White Knight (Dirty Mafia Duet, #2)(56)



The walls of the library and the empty fire grate seem to close in on me until I have to sit. I plop into a chair, and Cannon drops to a crouch beside me.

“Baby, it’s going to be okay. We’re going to get her back. Just breathe.”

I nod, focusing on my clenched fists in my lap. One by one, I force myself to relax my fingers until they’re outstretched.

“I’m okay. I’m okay.” I repeat the words, as if hoping the more times I say them, the more likely they are to be true. If . . . if I were really Alessandra Rossetti, which I’m definitely not, what would that mean?

Visions flash before my eyes of a dark-haired man lifting me into the air, and my flouncy pink princess dress rises and falls with each toss. A woman’s voice yells at him from the house to be careful—in Italian. But I know what she’s saying.

Is it a memory? The picture is so vivid, straight down to the white ruffled socks and the shiny black patent-leather shoes on my feet.

It can’t be real. It’s not real. I would know if Leander Lockwood weren’t my father. Wouldn’t I? But he never told me about my biological mother. Ever.

Why wouldn’t he tell me if there was nothing to hide?

I flay myself with questions. Like, why didn’t I push him for more answers? I’m an investigative journalist, for God’s sake. That’s what I do. But I already know the answer to that because it’s not the first time I’ve asked myself.

Leander Lockwood was an incredible man, and when he asked something of me, I complied without question. That was the kind of loyalty, confidence, and love he inspired in me, the most curious child to ever be born.

But was I born to him?

I had to have been.

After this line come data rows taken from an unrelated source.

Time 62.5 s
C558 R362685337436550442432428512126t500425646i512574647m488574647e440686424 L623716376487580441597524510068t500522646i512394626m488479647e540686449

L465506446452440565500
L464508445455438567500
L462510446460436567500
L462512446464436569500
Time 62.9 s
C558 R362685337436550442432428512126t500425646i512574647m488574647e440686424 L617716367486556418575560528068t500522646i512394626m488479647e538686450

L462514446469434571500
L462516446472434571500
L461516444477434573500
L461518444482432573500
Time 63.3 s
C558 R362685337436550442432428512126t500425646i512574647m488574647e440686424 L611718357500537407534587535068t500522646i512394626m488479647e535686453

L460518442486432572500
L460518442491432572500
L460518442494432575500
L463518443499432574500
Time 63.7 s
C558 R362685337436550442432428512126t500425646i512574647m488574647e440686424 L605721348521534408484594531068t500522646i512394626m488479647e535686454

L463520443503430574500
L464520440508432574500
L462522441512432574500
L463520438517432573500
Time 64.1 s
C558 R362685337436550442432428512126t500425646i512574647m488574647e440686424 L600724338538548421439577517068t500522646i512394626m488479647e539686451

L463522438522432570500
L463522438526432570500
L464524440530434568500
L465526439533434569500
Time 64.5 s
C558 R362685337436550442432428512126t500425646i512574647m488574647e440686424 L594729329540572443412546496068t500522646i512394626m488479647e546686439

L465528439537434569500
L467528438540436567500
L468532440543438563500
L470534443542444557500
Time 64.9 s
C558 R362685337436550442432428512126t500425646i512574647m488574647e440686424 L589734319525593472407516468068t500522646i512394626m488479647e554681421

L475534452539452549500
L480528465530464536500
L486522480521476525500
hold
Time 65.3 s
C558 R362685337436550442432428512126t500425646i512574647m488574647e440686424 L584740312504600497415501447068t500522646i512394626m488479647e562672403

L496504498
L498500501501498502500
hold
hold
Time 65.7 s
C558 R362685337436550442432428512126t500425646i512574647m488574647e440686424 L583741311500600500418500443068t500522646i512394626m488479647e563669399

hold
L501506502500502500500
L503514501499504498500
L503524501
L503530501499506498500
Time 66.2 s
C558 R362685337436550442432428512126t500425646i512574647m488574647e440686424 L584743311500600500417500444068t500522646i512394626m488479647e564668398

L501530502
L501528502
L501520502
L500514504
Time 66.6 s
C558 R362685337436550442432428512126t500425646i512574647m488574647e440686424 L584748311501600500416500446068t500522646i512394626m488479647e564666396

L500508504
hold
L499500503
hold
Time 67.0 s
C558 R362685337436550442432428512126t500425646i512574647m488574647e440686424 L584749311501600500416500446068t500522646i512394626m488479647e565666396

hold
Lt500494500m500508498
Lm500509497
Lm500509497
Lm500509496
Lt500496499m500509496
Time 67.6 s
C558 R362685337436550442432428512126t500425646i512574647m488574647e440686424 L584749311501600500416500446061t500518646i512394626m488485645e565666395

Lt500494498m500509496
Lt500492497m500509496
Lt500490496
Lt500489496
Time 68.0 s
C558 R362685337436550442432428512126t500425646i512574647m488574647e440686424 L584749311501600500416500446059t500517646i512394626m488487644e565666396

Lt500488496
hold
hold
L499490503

Maybe he had an affair? Knowing my stepmother for what she is, I wouldn’t have blamed him. Although, to hear her tell the story, the tension in their marriage didn’t begin until I arrived. Arrived, not was born.

I always assumed I was a child born to a woman who wasn’t his wife and that’s why my stepmother treated me the way she did. But I got so much love from my father, it didn’t bother me. I was Daddy’s girl, and that’s the way I liked it. Was I looking for his approval and affection so much that I was willing to overlook all the details of my birth that didn’t add up?

Yes. Absolutely yes. And I can’t imagine any person on the planet who wouldn’t have done the same. My father was that kind of man. Magnetic and kind and generous and all things good. Why else would the American people have loved him for so long while he brought them hard story after hard story, but did it with compassion and fairness?

My instinct is to feel stupid and small for not digging, but when I remember my father, it all fades away. There’s nothing I wouldn’t have done for him. Nothing I wouldn’t have refrained from doing.

But he’s gone, and I must believe that in this situation, with Cynthia at risk, he would want me to get her back safely. Even though they were divorced, he cared for her and her well-being.

I lift my chin and meet Cannon’s gaze. Throughout my pinball machine of a thought process, he’s stayed crouched in front of me, waiting for me to digest the information.

“Are you sure you’re okay? Because I’d understand if you’re not.” The way he says it tells me he thinks I am Alessandra Rossetti.

I stare into those hazel eyes that I’ve fallen in love with over and over, and there’s no judgment. No hate. No disgust.

That’s the moment I know that he’s just as incredible a man as my father. He doesn’t see me any differently, regardless of the name and family history I may share with his enemies.

“If I were Alessandra Rossetti . . . which I’m not,” I make sure to add so everyone knows where I stand. “Who would the current Rossettis be to me?”

“Giancarlo is your uncle, and GTR is your cousin,” Benny says.

I blink a few times as I process the information. “There’s no way I’m related to them. There just isn’t. I can’t be. It’s not possible.”

Cannon takes my hand between his. “Someone might say the same thing when they find out that Dominic Casso is his father. We don’t get to choose our family, baby. No matter how much we might wish we could.”

“But they’re monsters,” I say, my voice breaking when I think of the lives they took and the injuries they caused on the sidewalk with their bullets and the blood they spilled.

“We all are, kid. Some of us just hide it better than others,” Benny says.

I cut my gaze to his. “I’m not a monster. I don’t care who I am or whose blood runs in my veins, I’m not like them or you, if that’s what you are.”

Benny’s face softens, but that doesn’t make his next statement any easier to swallow. “If you’d been raised a mob princess, like your daddy had planned, who knows what you might have been capable of. Then again, you could’ve turned out like Eden. Sweet as pie. We’ll never know.”

My shoulders tug back until I’m sitting straight up. “My father was Leander Lockwood, and he raised me to be smart, kind, curious, and compassionate.” My tone is sharp enough to wound, and Cannon squeezes tighter.

“No one can take that away from you. You’re right, it doesn’t matter whose blood runs in your veins, you are Leander Lockwood’s daughter because he was your father. He didn’t have to give you his DNA to make that true. He gave you everything else that made you who you are.”